En un intento por fortalecer la propuesta del Súper RIGI, un régimen que ofrece incentivos sin precedentes en la región, el Gobierno argentino ha convocado a representantes de las industrias energéticas y mineras. Sin embargo, estos sectores primarios no están incluidos en la nueva normativa, lo que ha generado confusión sobre el verdadero objetivo de esta iniciativa. Durante una presentación en la Cámara de Diputados, el secretario de Energía, Daniel González, expuso los detalles del proyecto, aunque su alcance real sigue siendo objeto de debate.
El Súper RIGI tiene como meta atraer inversiones significativas en proyectos industriales, tecnológicos y en la prestación de servicios vinculados a la infraestructura tecnológica y digital. A pesar de su ambicioso enfoque, la normativa establece que no se extenderán los beneficios a las actividades que ya forman parte del régimen RIGI, que tiene su fecha de caducidad en julio de 2027. Esta decisión ha sido confirmada por González, quien ha señalado que los sectores que ya se benefician no podrán acceder a las nuevas ventajas que ofrece el Súper RIGI.

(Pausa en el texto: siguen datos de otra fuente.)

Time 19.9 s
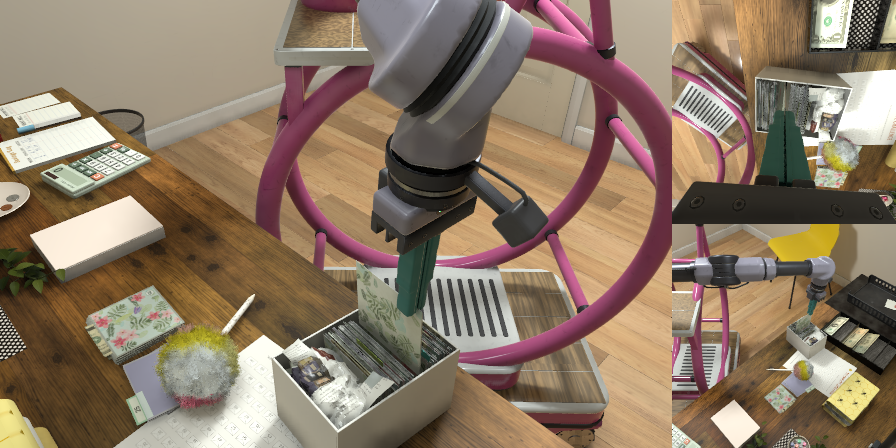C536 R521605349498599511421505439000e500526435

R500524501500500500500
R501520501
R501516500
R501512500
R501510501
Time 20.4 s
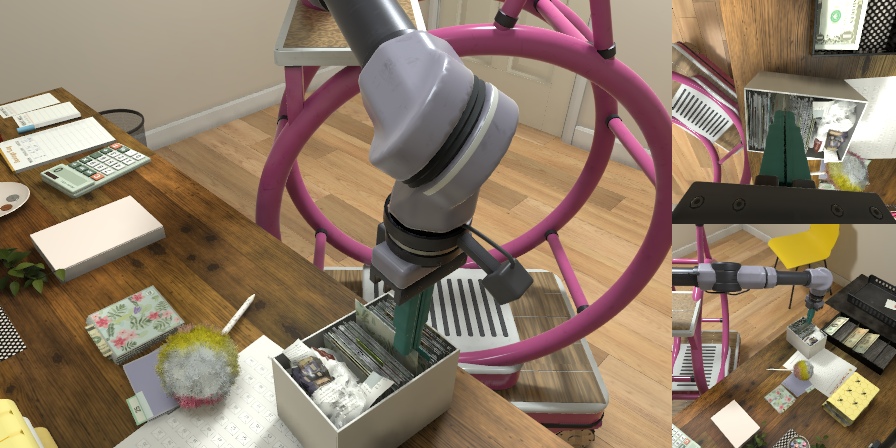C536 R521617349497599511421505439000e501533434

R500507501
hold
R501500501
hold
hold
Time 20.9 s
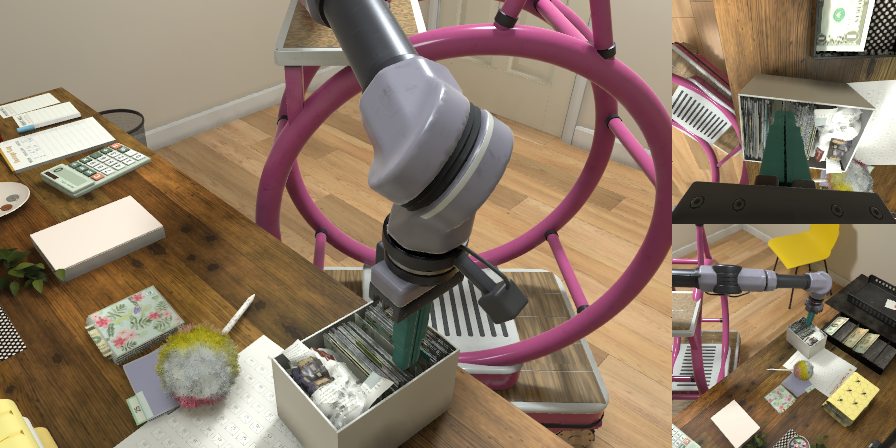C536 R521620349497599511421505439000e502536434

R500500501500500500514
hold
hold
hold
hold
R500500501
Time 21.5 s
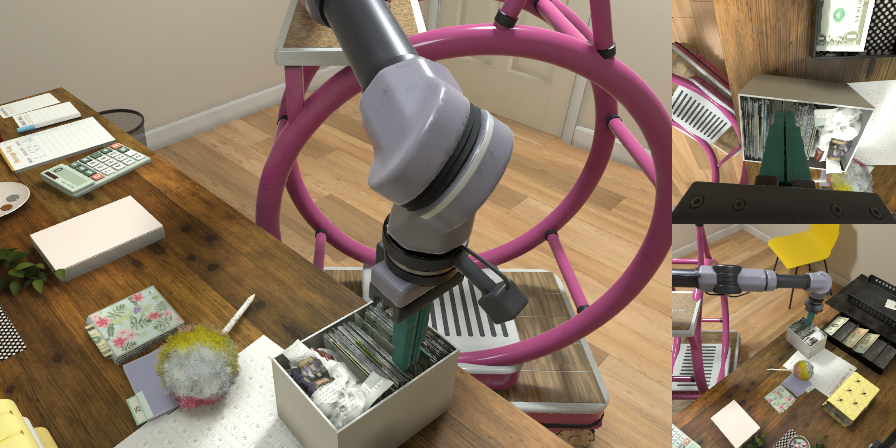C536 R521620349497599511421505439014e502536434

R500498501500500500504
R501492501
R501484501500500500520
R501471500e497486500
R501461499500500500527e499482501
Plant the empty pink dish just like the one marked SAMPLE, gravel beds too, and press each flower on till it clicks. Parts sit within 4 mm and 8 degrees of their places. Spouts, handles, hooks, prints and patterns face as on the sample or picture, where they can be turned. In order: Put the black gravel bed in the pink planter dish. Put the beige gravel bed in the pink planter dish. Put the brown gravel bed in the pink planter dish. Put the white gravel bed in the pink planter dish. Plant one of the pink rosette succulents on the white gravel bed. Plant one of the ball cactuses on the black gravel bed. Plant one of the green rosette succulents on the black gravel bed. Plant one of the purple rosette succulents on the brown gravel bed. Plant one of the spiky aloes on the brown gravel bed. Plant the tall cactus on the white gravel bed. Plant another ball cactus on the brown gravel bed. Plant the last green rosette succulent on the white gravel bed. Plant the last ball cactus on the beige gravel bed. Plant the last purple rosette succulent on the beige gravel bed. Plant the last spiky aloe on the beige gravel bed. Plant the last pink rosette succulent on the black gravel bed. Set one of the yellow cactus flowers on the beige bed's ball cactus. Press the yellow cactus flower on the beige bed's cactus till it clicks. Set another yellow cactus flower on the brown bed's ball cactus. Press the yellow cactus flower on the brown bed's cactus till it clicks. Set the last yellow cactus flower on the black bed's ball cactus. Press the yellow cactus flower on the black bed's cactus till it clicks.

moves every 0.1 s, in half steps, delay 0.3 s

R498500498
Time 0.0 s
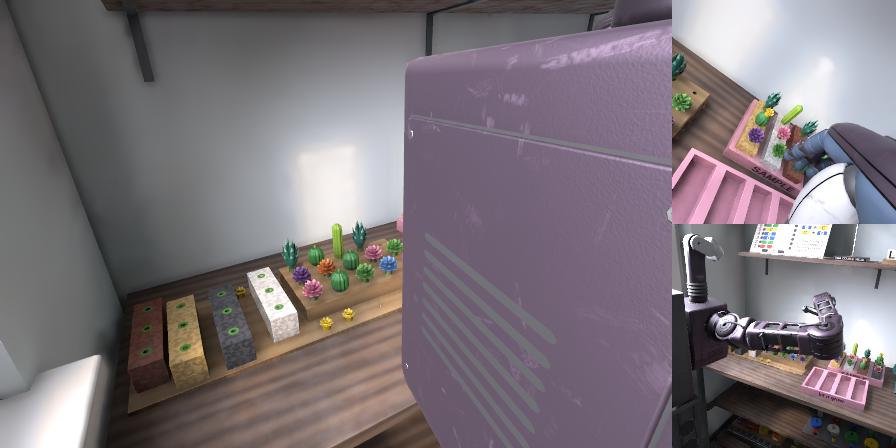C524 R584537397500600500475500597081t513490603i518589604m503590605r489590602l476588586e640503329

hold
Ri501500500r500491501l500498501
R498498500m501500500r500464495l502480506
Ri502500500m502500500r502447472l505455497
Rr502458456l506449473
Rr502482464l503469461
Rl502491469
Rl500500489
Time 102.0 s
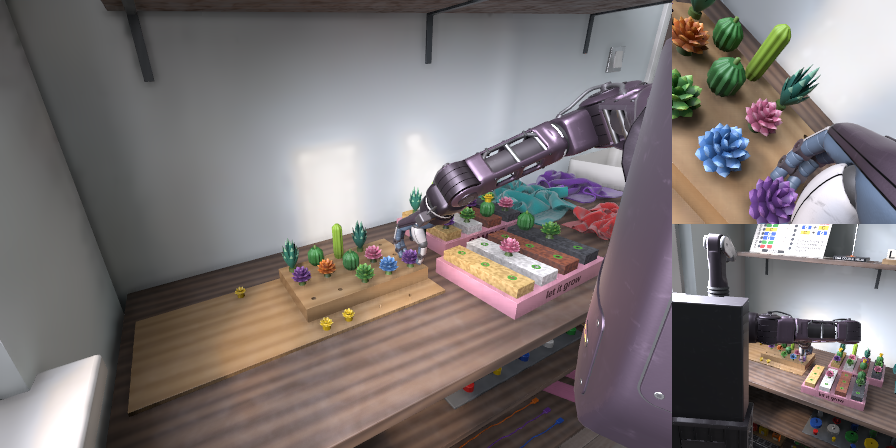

La convocatoria a representantes de la Cámara Argentina de Empresas Mineras, la Cámara de Exploración y Producción de Hidrocarburos, y la Cámara Argentina de la Energía ha generado un aire de incertidumbre en el ámbito legislativo. Esto se debe a que el Gobierno, al presentar el proyecto, no ha logrado definir con claridad quiénes serán los verdaderos beneficiarios. La falta de un listado exhaustivo de industrias que podrían participar ha llevado a críticas y desconfianza por parte de los propios sectores involucrados.
En un contexto político donde La Libertad Avanza ha fijado un cronograma apretado para la discusión de este régimen, se espera que el 24 de junio se realice una votación crucial. Sin embargo, hasta el momento, no se ha registrado participación activa de los sectores que podrían ser favorecidos por el nuevo régimen, lo que plantea interrogantes sobre su viabilidad. En este sentido, González ha expresado que aún no tienen un conocimiento claro de todas las industrias implicadas, lo que complica aún más el panorama.
A pesar de estas dudas, los bloques opositores como la UCR y el PRO han manifestado su intención de apoyar el proyecto, lo que podría otorgar al Gobierno la mayoría necesaria para su aprobación en la Cámara Baja. Sin embargo, el verdadero desafío se presentará en el Senado, donde la oposición podría poner en jaque la continuidad del proyecto. En este marco, solo un legislador, Eduardo Falcone, ha hecho eco de su disposición a apoyar la ley, aunque ha solicitado garantías relacionadas con el financiamiento y la colaboración con universidades.
Desde diversos sectores, incluidos algunos miembros de Provincias Unidas, también se han escuchado voces a favor del Súper RIGI, aunque no sin antes exigir modificaciones. Un aspecto destacado es la necesidad de implementar un esquema de “Compre Local” que asegure un porcentaje de participación de la industria nacional. Esta demanda ha sido reiterada por la Unión Industrial Argentina en recientes reuniones, y refleja una preocupación por la necesidad de equilibrar los intereses de la inversión extranjera con el desarrollo del sector local.
En suma, el camino hacia la sanción del Súper RIGI está plagado de interrogantes y tensiones. La falta de claridad sobre los beneficiarios del régimen, sumada a las exigencias de los sectores involucrados, plantea un escenario complejo para el Gobierno. A medida que se acercan las fechas clave en el Congreso, el futuro de esta iniciativa se torna incierto, y la presión para encontrar consensos se vuelve más crítica que nunca.